Si no hemos logrado escapar del tsunami, y somos arrastrados, hay que intentar agarrarse a algo que flote.

En ocasiones, un tsunami puede producirse por un terremoto lejano que no hemos percibido; no obstante, si observamos una retirada repentina y brusca del nivel del mar es un preludio de la inminente llegada de un tsunami, ya que el nivel del agua volverá con mucha más fuerza.

Prevención de tsunamis. Barreras naturales y artificiales

Muchas veces, la fuerza de un tsunami es tal que poco o nada se puede hacer para detenerlo. Sin embargo, las principales barreras contra estos fenómenos son naturales, como los arrecifes de coral o las islas deshabitadas, actuando como una muralla natural.

Por ejemplo, en el devastador tsunami del Índico en 2004, sus efectos podrían haber sido todavía peores, si no es porque en la zona existían algunas de estas barreras naturales, como los arrecifes, los manglares o una gran vegetación costera. Éstas redujeron su fuerza, ergo su poder destructivo.

Por desgracia, no todas las zonas susceptibles a tsunamis disponen de estas barreras naturales. Así pues, se tienen que desarrollar otras medidas artificiales, como la construcción de muros.
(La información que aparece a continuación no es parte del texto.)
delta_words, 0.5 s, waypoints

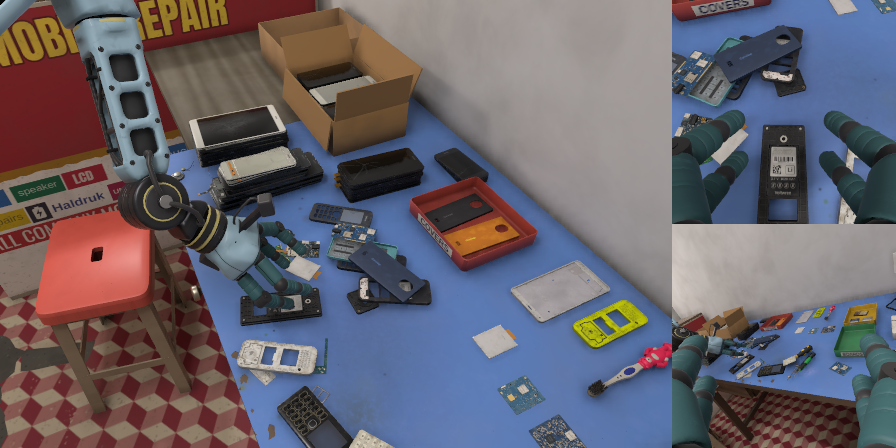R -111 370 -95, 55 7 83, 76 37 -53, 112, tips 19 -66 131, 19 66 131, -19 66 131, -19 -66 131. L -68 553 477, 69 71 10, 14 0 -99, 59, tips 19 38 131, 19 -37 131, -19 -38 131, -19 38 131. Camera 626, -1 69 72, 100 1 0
Después del tsunami de 2011, y para tratar de evitar una catástrofe similar, el gobierno de Japón ordenó construir muros de cemento en la línea costera del noreste del país. En total se han construido unos 400 kilómetros de muro, de hasta 12,5 metros de alto. Ha sido una decisión polémica, debido al enorme gasto y, sobretodo, por el impacto ambiental y turístico, al tapar la vista al mar.

Otra opción que se ha planteado en ocasiones es tratar de fraccionar el tsunami durante su travesía por el océano. Esto podría conseguirse mediante la creación de islotes artificiales en lugares clave empleando el plástico de los océanos.

Mientras tanto, algunos países han optado por proteger a los ciudadanos con la construcción de refugios a prueba de tsunamis. El primero de ellos se construyó en 2014 al sur de Washington, con capacidad para unas mil personas, y situado a 17 metros de altura, en el tejado de un edificio. Por su lado, Japón también ha construido decenas de torres a lo largo de su costa, con capacidad para cientos de personas.